In Guyana, on the fateful day, it was clear that this was no drill, People panicked, some tried to escape, some were shot, others were injected, babies were injected. Children and old people were injected at gunpoint.
It was no peaceful and compliant suicide. Some fought for their lives against armed guards. Many were murdered.
But the stage was set long before.
Mr. Kirk,
ReplyDeleteI don't know what Tim Stoen expected but he's the one who declared under penalty of perjury that he had loaned out his wife for stud service by Jim Jones. He's the one who researched & helped orchestrate the move to Guyana when he & Jones feared their operation was about to be exposed in the U.S. & part of the appeal of that country was its child custody laws. He's the one who sent the boy to Jonestown when Grace Stoen threatened court action to gain custody of her son. He knew Jones considered John Victor Stoen to be his own & that Jones had promised that he (& everyone else) would die before he would let anyone take the boy away from him. Stoen lived periodically in Jonestown. He knew he had Jones cornered & he was aware of the White Night suicide practices for use in just such an instance. No, I don't know what Tim Stoen expected.
Given Stoen's close personal relationship with Jones, his extensive involvement in the church over a period of 8 years, his marriage to a Staff member, his involvement in the formation of a so-called Diversions Dept., his own public humliation for an alleged sexual encounter with Jones & the fact that he lived in Jonestown, too, I seriously doubt he was shocked by the absuses there or anywhere else. For him to look the other way & accept such abhorrent abuse as necessary to the cause until it effected him personally & to claim ignorance of it today is what I find shocking.

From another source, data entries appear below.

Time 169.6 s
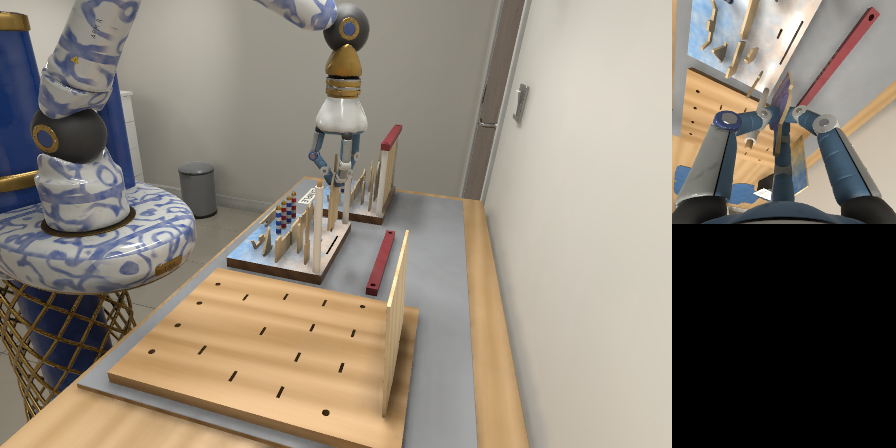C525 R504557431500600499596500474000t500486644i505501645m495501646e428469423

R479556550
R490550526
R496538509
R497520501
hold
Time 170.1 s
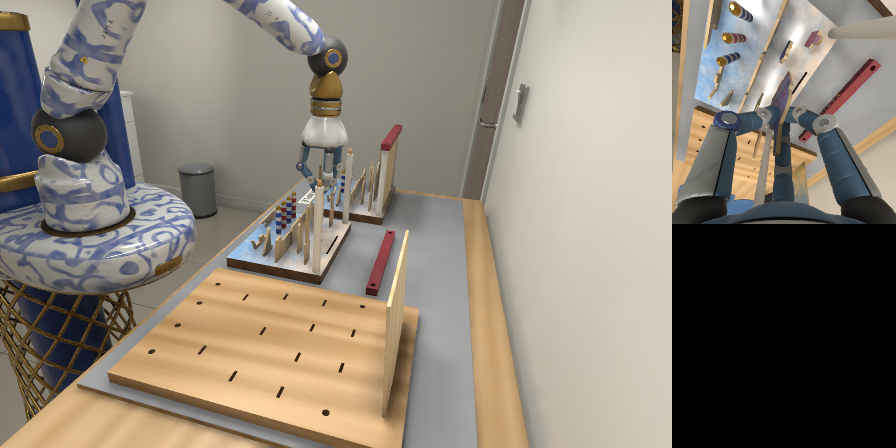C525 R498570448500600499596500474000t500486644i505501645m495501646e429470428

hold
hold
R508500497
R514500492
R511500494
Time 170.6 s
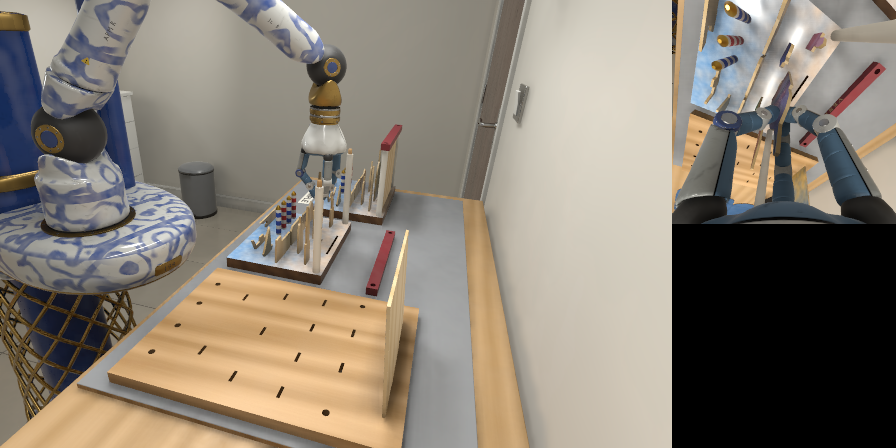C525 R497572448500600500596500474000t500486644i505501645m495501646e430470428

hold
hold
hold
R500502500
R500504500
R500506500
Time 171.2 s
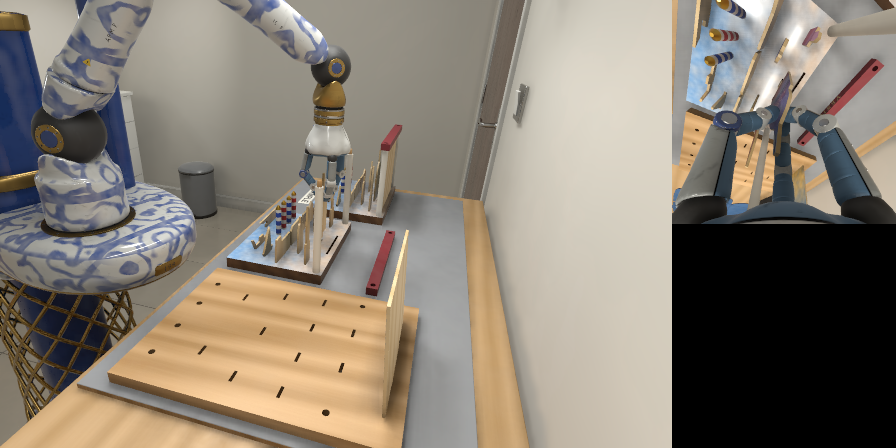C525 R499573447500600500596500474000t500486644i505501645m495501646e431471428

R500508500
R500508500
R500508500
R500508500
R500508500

Jones didn't have everybody snowed... just the ones who mattered... a sad commentary on our press & government... & a sickening loss of innocence & faith as well as a prevailing sense of guilt & failure to this day for those people who tried so hard for so long to bring attention to the real goings-on & motives of this madman, his followers & their organization. The People's Temple was a socialist movement disguised as a church.

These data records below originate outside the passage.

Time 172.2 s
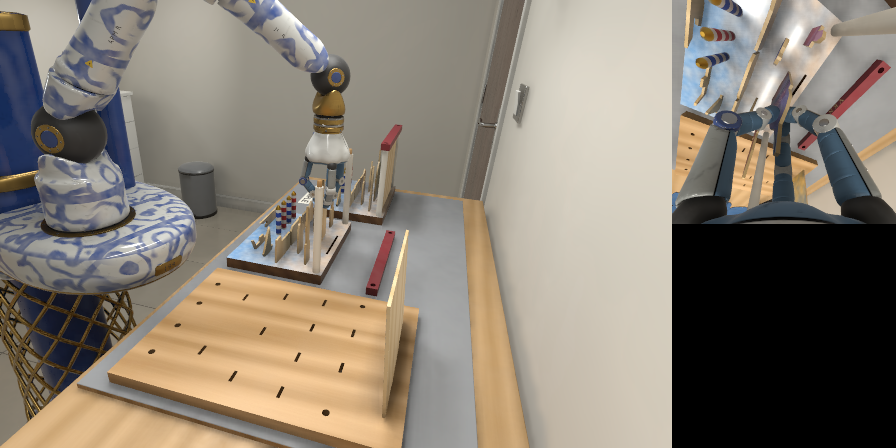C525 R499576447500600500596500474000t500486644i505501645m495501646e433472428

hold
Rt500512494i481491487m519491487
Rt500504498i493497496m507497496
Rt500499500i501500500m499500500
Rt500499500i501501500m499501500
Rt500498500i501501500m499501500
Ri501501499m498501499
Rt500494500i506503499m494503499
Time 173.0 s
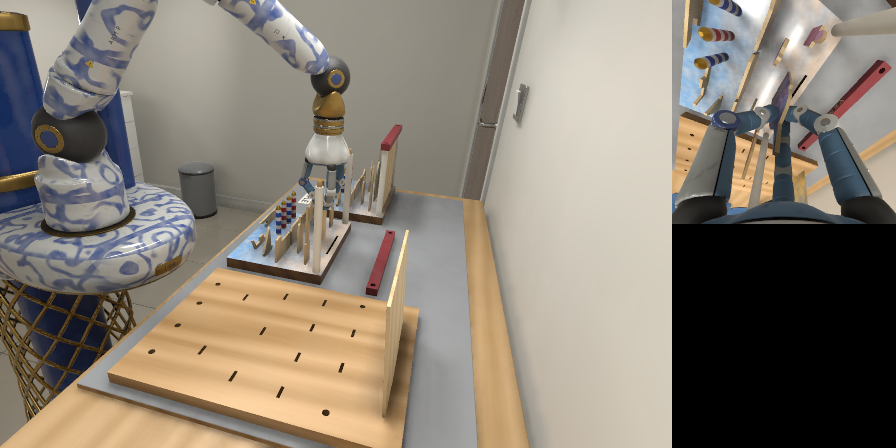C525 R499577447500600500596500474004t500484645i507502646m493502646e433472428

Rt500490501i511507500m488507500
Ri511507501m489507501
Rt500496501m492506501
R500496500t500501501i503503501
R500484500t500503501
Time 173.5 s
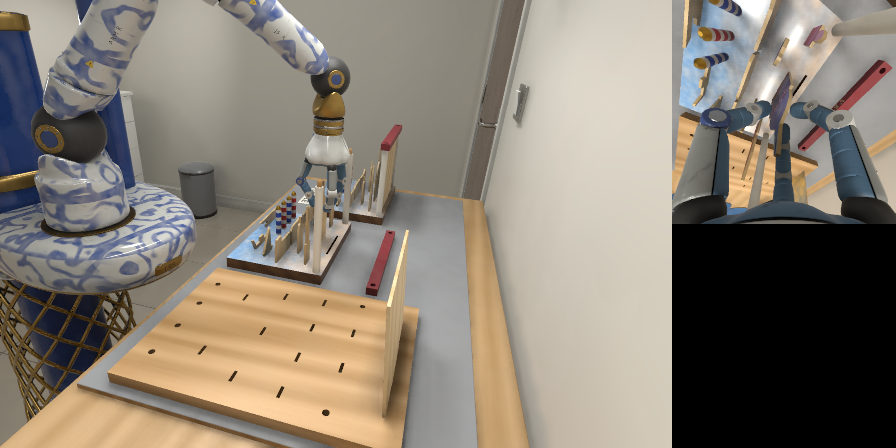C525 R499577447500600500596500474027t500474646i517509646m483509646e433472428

I doubt you are old enough to personally recall much of anything that happened with the People's Temple before it made world headlines in 1978 but, if you are truly interested in knowing more about it, I would suggest you start by reading "Raven: The Untold Story of the Rev. Jim Jones and His People" by Tim Reiterman & John Jacobs. Then you can tell me if you think this true believe was a con man as well.

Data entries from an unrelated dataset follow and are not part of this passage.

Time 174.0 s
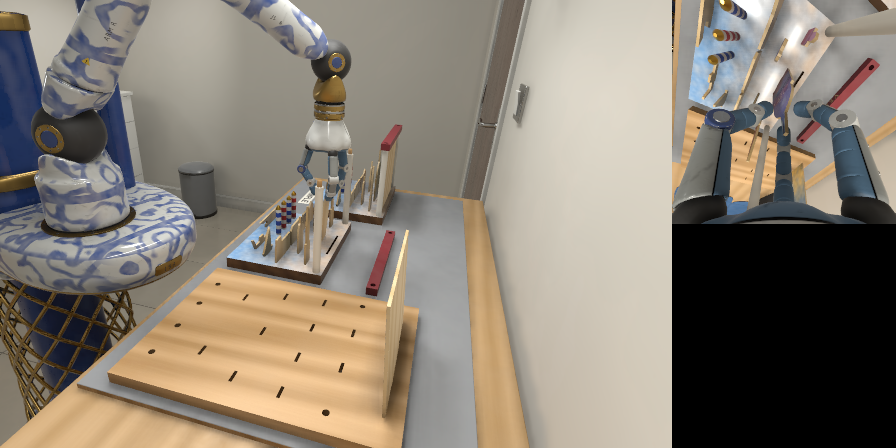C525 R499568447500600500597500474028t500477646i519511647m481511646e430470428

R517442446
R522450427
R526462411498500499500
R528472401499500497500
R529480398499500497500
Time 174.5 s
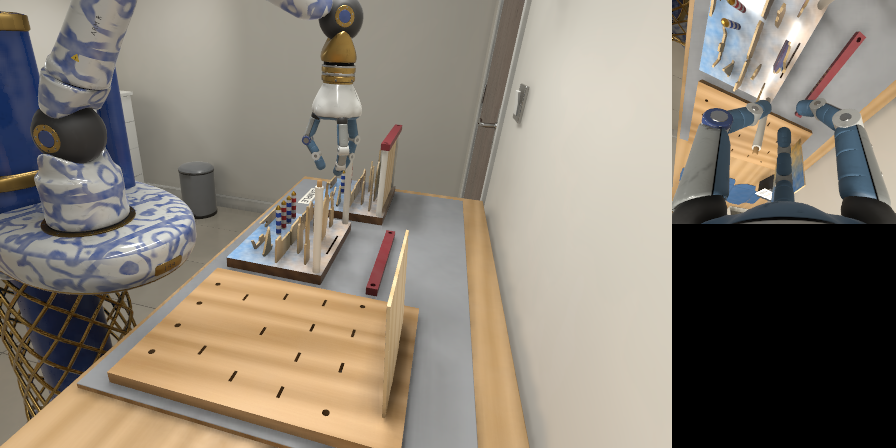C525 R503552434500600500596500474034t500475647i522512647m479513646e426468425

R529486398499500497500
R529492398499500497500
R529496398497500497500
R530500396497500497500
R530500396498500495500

I am interested to know if you know Tim Stoen personally.
Respectfully,
Robin Shelley
Eric Kirk has to defend Stoen cause Tim Stoen was Gallegos' handpicked Assistant DA. And anyone that reads the blogs knows that Eric Kirk is a semi rabid follower/supporter of Gallegos. Eric Kirk sticks up for Gag's when he is exposed for his plagiarism, trying to down play the whole incident. Eric Kirk is just Gallegos' butt boy blog spin doctor.
ReplyDeleteAll this information, all of it negative, about Stoen reflects poorly on Gallegos So eric has to try and soften it up. Eric Kirk uses the blogs to defend Gag's from negative comments.
What can you expect from Eric Kirk. He is so very predictable.